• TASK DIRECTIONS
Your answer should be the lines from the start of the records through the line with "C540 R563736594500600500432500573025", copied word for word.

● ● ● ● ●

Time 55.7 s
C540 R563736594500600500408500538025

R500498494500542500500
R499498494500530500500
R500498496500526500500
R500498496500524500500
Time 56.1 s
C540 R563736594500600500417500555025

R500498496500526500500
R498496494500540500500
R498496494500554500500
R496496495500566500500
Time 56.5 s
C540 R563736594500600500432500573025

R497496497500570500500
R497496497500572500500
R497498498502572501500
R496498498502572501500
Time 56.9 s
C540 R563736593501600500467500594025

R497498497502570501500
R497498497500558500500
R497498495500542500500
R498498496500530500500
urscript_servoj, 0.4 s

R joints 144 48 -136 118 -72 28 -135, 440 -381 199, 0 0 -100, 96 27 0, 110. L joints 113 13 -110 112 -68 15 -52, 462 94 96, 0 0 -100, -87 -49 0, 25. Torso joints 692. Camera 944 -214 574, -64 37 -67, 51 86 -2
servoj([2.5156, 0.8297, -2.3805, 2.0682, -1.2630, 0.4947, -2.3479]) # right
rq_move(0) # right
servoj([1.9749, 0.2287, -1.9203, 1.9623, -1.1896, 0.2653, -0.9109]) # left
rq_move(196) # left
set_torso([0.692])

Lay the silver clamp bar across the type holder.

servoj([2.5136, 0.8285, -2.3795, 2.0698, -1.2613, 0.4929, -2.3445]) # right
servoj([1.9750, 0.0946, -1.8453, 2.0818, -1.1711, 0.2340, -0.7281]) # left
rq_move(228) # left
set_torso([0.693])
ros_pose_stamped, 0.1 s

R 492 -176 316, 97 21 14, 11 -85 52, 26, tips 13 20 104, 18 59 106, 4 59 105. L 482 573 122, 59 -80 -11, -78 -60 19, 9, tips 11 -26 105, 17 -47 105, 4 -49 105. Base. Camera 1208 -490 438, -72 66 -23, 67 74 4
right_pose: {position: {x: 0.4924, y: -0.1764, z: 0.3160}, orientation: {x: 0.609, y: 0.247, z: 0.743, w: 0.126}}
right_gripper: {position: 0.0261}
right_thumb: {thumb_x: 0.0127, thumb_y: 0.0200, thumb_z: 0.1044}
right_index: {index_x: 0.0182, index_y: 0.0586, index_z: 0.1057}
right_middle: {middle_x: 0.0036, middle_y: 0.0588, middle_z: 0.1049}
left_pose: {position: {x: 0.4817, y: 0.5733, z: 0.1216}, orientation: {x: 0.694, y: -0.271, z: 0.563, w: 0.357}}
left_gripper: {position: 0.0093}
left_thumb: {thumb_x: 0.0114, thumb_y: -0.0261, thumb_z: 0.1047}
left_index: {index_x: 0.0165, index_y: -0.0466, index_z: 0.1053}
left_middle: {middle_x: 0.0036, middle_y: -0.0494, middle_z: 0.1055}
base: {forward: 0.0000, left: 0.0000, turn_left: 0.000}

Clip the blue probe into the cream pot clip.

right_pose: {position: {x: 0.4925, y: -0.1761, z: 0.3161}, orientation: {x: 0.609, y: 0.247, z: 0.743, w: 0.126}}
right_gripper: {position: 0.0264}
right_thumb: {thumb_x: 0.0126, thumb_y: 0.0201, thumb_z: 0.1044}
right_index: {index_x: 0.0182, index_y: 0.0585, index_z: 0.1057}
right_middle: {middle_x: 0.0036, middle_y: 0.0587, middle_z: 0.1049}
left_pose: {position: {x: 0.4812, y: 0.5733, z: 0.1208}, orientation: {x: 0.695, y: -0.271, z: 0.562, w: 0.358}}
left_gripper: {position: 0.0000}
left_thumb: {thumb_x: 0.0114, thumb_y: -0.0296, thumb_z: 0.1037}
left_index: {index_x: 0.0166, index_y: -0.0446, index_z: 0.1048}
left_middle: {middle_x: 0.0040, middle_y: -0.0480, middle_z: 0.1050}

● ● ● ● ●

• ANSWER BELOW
Time 55.7 s
C540 R563736594500600500408500538025

R500498494500542500500
R499498494500530500500
R500498496500526500500
R500498496500524500500
Time 56.1 s
C540 R563736594500600500417500555025

R500498496500526500500
R498496494500540500500
R498496494500554500500
R496496495500566500500
Time 56.5 s
C540 R563736594500600500432500573025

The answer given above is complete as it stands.